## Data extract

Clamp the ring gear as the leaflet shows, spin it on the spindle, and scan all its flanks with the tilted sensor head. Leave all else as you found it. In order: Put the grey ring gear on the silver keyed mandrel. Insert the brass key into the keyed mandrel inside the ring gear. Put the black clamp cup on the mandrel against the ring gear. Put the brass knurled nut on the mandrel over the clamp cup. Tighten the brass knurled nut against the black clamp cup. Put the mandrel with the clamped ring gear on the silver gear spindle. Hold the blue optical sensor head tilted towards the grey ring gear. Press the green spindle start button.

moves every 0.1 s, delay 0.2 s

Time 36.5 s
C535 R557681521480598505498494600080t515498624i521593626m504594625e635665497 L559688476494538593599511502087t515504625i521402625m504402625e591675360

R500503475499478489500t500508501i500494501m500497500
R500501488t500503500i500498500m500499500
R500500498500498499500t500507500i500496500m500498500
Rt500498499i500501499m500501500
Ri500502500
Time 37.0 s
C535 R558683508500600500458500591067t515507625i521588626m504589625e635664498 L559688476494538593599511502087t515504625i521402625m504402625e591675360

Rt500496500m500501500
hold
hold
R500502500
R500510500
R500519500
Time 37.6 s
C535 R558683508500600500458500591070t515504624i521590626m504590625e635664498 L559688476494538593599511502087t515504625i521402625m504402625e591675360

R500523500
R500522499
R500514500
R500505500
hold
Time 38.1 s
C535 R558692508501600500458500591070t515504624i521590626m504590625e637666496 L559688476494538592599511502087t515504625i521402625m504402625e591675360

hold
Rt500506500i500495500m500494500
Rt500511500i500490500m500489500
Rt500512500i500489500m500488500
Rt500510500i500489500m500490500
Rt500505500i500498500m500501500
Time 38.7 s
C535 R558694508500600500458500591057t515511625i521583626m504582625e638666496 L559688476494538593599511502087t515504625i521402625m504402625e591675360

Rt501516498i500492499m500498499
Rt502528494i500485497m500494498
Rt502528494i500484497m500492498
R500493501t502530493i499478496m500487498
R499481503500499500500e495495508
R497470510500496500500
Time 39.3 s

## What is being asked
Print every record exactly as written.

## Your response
Clamp the ring gear as the leaflet shows, spin it on the spindle, and scan all its flanks with the tilted sensor head. Leave all else as you found it. In order: Put the grey ring gear on the silver keyed mandrel. Insert the brass key into the keyed mandrel inside the ring gear. Put the black clamp cup on the mandrel against the ring gear. Put the brass knurled nut on the mandrel over the clamp cup. Tighten the brass knurled nut against the black clamp cup. Put the mandrel with the clamped ring gear on the silver gear spindle. Hold the blue optical sensor head tilted towards the grey ring gear. Press the green spindle start button.

moves every 0.1 s, delay 0.2 s

Time 36.5 s
C535 R557681521480598505498494600080t515498624i521593626m504594625e635665497 L559688476494538593599511502087t515504625i521402625m504402625e591675360

R500503475499478489500t500508501i500494501m500497500
R500501488t500503500i500498500m500499500
R500500498500498499500t500507500i500496500m500498500
Rt500498499i500501499m500501500
Ri500502500
Time 37.0 s
C535 R558683508500600500458500591067t515507625i521588626m504589625e635664498 L559688476494538593599511502087t515504625i521402625m504402625e591675360

Rt500496500m500501500
hold
hold
R500502500
R500510500
R500519500
Time 37.6 s
C535 R558683508500600500458500591070t515504624i521590626m504590625e635664498 L559688476494538593599511502087t515504625i521402625m504402625e591675360

R500523500
R500522499
R500514500
R500505500
hold
Time 38.1 s
C535 R558692508501600500458500591070t515504624i521590626m504590625e637666496 L559688476494538592599511502087t515504625i521402625m504402625e591675360

hold
Rt500506500i500495500m500494500
Rt500511500i500490500m500489500
Rt500512500i500489500m500488500
Rt500510500i500489500m500490500
Rt500505500i500498500m500501500
Time 38.7 s
C535 R558694508500600500458500591057t515511625i521583626m504582625e638666496 L559688476494538593599511502087t515504625i521402625m504402625e591675360

Rt501516498i500492499m500498499
Rt502528494i500485497m500494498
Rt502528494i500484497m500492498
R500493501t502530493i499478496m500487498
R499481503500499500500e495495508
R497470510500496500500
Time 39.3 s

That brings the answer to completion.